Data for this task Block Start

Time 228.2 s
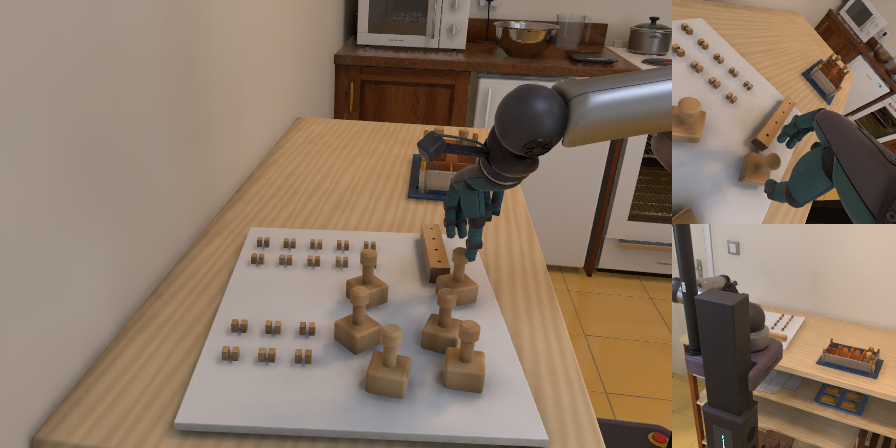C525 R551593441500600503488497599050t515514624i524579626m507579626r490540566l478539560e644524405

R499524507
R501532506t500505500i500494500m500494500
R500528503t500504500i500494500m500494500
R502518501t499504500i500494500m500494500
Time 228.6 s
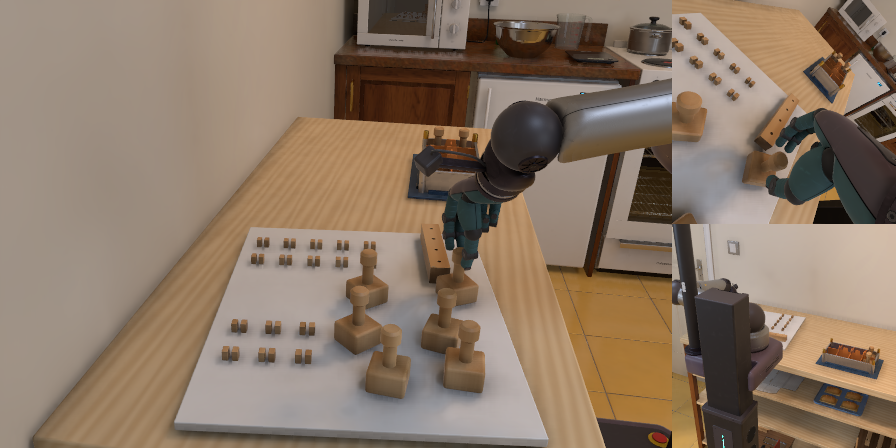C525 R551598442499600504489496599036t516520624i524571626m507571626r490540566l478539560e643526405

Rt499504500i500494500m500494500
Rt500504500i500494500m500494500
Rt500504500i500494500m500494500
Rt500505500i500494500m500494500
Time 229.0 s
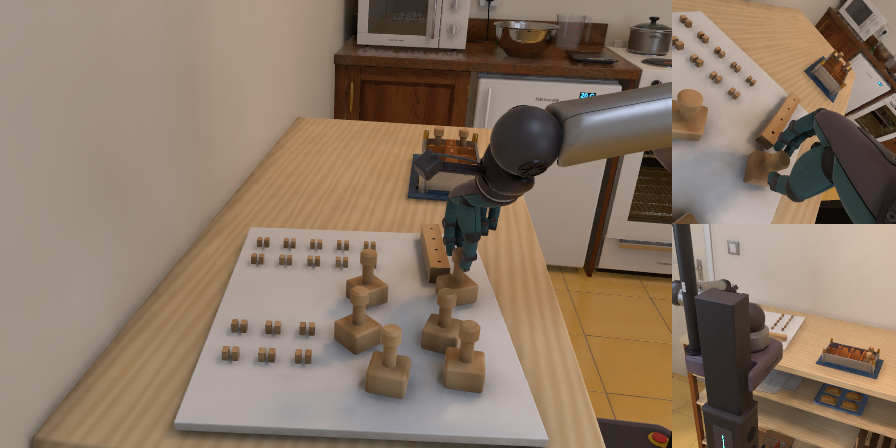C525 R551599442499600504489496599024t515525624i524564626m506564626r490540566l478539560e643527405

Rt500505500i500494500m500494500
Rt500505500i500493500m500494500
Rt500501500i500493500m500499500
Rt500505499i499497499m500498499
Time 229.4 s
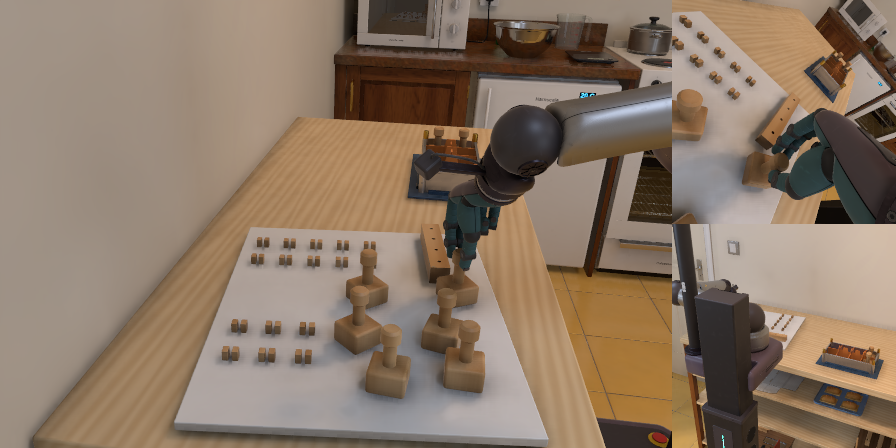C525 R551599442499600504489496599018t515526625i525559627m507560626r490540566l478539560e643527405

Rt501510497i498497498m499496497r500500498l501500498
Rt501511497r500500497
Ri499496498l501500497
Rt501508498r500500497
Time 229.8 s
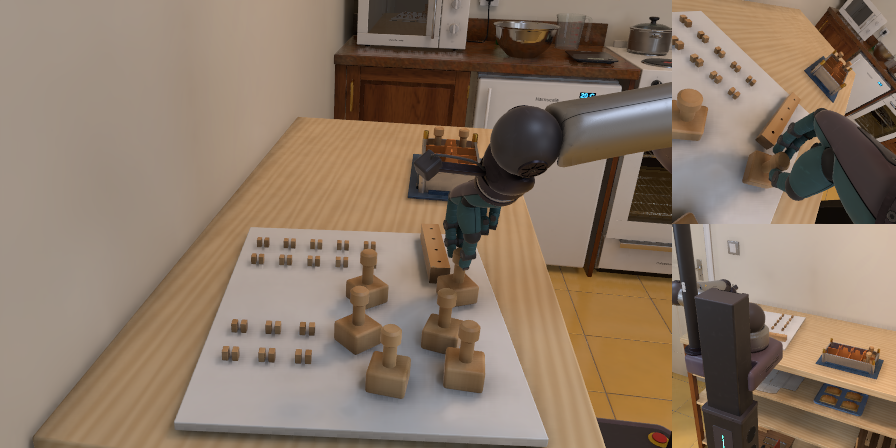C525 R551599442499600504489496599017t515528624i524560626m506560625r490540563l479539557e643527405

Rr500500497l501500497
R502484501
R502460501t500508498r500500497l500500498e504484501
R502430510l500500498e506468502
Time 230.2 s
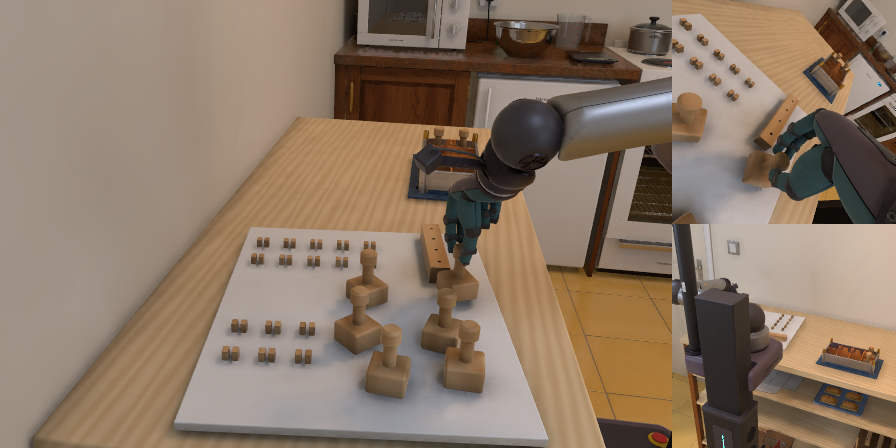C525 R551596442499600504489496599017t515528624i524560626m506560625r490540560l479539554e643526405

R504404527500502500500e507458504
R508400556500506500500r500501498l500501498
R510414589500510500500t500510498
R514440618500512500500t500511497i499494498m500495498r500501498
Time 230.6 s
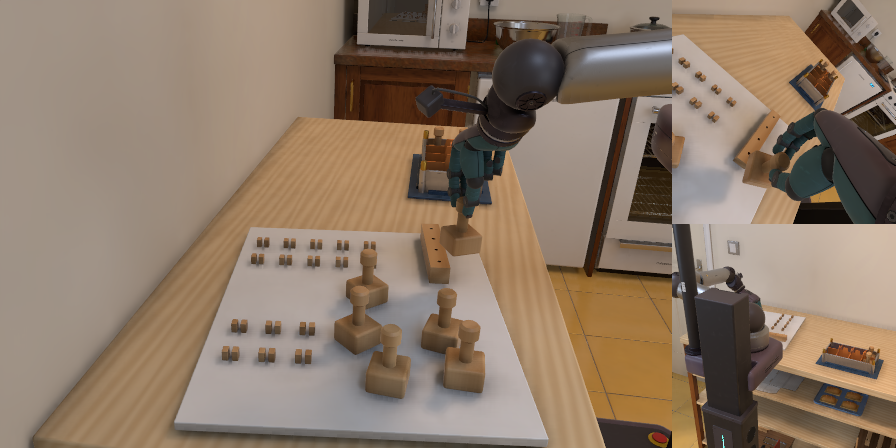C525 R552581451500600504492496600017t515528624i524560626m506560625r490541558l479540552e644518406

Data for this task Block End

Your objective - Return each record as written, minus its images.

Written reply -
Time 228.2 s
C525 R551593441500600503488497599050t515514624i524579626m507579626r490540566l478539560e644524405

R499524507
R501532506t500505500i500494500m500494500
R500528503t500504500i500494500m500494500
R502518501t499504500i500494500m500494500
Time 228.6 s
C525 R551598442499600504489496599036t516520624i524571626m507571626r490540566l478539560e643526405

Rt499504500i500494500m500494500
Rt500504500i500494500m500494500
Rt500504500i500494500m500494500
Rt500505500i500494500m500494500
Time 229.0 s
C525 R551599442499600504489496599024t515525624i524564626m506564626r490540566l478539560e643527405

Rt500505500i500494500m500494500
Rt500505500i500493500m500494500
Rt500501500i500493500m500499500
Rt500505499i499497499m500498499
Time 229.4 s
C525 R551599442499600504489496599018t515526625i525559627m507560626r490540566l478539560e643527405

Rt501510497i498497498m499496497r500500498l501500498
Rt501511497r500500497
Ri499496498l501500497
Rt501508498r500500497
Time 229.8 s
C525 R551599442499600504489496599017t515528624i524560626m506560625r490540563l479539557e643527405

Rr500500497l501500497
R502484501
R502460501t500508498r500500497l500500498e504484501
R502430510l500500498e506468502
Time 230.2 s
C525 R551596442499600504489496599017t515528624i524560626m506560625r490540560l479539554e643526405

R504404527500502500500e507458504
R508400556500506500500r500501498l500501498
R510414589500510500500t500510498
R514440618500512500500t500511497i499494498m500495498r500501498
Time 230.6 s
C525 R552581451500600504492496600017t515528624i524560626m506560625r490541558l479540552e644518406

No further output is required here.